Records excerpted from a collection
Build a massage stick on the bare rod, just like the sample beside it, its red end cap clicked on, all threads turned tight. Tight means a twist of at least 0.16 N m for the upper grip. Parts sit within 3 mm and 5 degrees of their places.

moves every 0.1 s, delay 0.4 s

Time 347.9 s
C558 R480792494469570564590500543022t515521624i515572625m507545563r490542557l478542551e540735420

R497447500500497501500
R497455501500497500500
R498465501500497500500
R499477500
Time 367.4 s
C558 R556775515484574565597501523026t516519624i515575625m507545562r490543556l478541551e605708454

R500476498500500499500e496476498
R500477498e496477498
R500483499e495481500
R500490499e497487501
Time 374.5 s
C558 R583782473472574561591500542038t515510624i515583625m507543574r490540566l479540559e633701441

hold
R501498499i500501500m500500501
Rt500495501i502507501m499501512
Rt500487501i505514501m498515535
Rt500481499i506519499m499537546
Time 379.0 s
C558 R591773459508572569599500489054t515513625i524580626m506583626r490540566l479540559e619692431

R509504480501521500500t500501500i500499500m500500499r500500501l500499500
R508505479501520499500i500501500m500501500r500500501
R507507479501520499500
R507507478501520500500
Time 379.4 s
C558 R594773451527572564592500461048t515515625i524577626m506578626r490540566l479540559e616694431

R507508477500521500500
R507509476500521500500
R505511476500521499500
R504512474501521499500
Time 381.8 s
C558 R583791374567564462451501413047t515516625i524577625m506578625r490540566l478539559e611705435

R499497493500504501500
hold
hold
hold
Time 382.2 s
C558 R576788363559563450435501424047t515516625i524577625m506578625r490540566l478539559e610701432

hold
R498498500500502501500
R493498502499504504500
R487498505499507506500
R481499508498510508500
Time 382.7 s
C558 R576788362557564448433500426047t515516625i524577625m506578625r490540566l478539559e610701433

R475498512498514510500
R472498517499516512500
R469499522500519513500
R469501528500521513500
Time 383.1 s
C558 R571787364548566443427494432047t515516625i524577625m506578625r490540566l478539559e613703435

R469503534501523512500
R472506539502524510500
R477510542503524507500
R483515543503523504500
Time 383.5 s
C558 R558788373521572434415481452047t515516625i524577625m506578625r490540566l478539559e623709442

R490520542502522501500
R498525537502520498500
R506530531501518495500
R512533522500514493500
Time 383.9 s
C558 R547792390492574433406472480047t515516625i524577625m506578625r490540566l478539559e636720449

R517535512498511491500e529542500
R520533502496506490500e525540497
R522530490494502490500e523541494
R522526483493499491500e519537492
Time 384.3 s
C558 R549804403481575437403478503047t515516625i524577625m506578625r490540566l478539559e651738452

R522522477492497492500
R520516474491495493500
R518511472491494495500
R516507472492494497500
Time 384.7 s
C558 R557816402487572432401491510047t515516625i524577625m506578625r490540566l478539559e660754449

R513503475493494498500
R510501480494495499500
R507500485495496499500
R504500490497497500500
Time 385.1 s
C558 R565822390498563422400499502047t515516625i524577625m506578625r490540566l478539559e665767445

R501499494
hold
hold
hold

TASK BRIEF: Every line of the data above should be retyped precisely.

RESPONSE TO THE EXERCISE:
Build a massage stick on the bare rod, just like the sample beside it, its red end cap clicked on, all threads turned tight. Tight means a twist of at least 0.16 N m for the upper grip. Parts sit within 3 mm and 5 degrees of their places.

moves every 0.1 s, delay 0.4 s

Time 347.9 s
C558 R480792494469570564590500543022t515521624i515572625m507545563r490542557l478542551e540735420

R497447500500497501500
R497455501500497500500
R498465501500497500500
R499477500
Time 367.4 s
C558 R556775515484574565597501523026t516519624i515575625m507545562r490543556l478541551e605708454

R500476498500500499500e496476498
R500477498e496477498
R500483499e495481500
R500490499e497487501
Time 374.5 s
C558 R583782473472574561591500542038t515510624i515583625m507543574r490540566l479540559e633701441

hold
R501498499i500501500m500500501
Rt500495501i502507501m499501512
Rt500487501i505514501m498515535
Rt500481499i506519499m499537546
Time 379.0 s
C558 R591773459508572569599500489054t515513625i524580626m506583626r490540566l479540559e619692431

R509504480501521500500t500501500i500499500m500500499r500500501l500499500
R508505479501520499500i500501500m500501500r500500501
R507507479501520499500
R507507478501520500500
Time 379.4 s
C558 R594773451527572564592500461048t515515625i524577626m506578626r490540566l479540559e616694431

R507508477500521500500
R507509476500521500500
R505511476500521499500
R504512474501521499500
Time 381.8 s
C558 R583791374567564462451501413047t515516625i524577625m506578625r490540566l478539559e611705435

R499497493500504501500
hold
hold
hold
Time 382.2 s
C558 R576788363559563450435501424047t515516625i524577625m506578625r490540566l478539559e610701432

hold
R498498500500502501500
R493498502499504504500
R487498505499507506500
R481499508498510508500
Time 382.7 s
C558 R576788362557564448433500426047t515516625i524577625m506578625r490540566l478539559e610701433

R475498512498514510500
R472498517499516512500
R469499522500519513500
R469501528500521513500
Time 383.1 s
C558 R571787364548566443427494432047t515516625i524577625m506578625r490540566l478539559e613703435

R469503534501523512500
R472506539502524510500
R477510542503524507500
R483515543503523504500
Time 383.5 s
C558 R558788373521572434415481452047t515516625i524577625m506578625r490540566l478539559e623709442

R490520542502522501500
R498525537502520498500
R506530531501518495500
R512533522500514493500
Time 383.9 s
C558 R547792390492574433406472480047t515516625i524577625m506578625r490540566l478539559e636720449

R517535512498511491500e529542500
R520533502496506490500e525540497
R522530490494502490500e523541494
R522526483493499491500e519537492
Time 384.3 s
C558 R549804403481575437403478503047t515516625i524577625m506578625r490540566l478539559e651738452

R522522477492497492500
R520516474491495493500
R518511472491494495500
R516507472492494497500
Time 384.7 s
C558 R557816402487572432401491510047t515516625i524577625m506578625r490540566l478539559e660754449

R513503475493494498500
R510501480494495499500
R507500485495496499500
R504500490497497500500
Time 385.1 s
C558 R565822390498563422400499502047t515516625i524577625m506578625r490540566l478539559e665767445

R501499494
hold
hold
hold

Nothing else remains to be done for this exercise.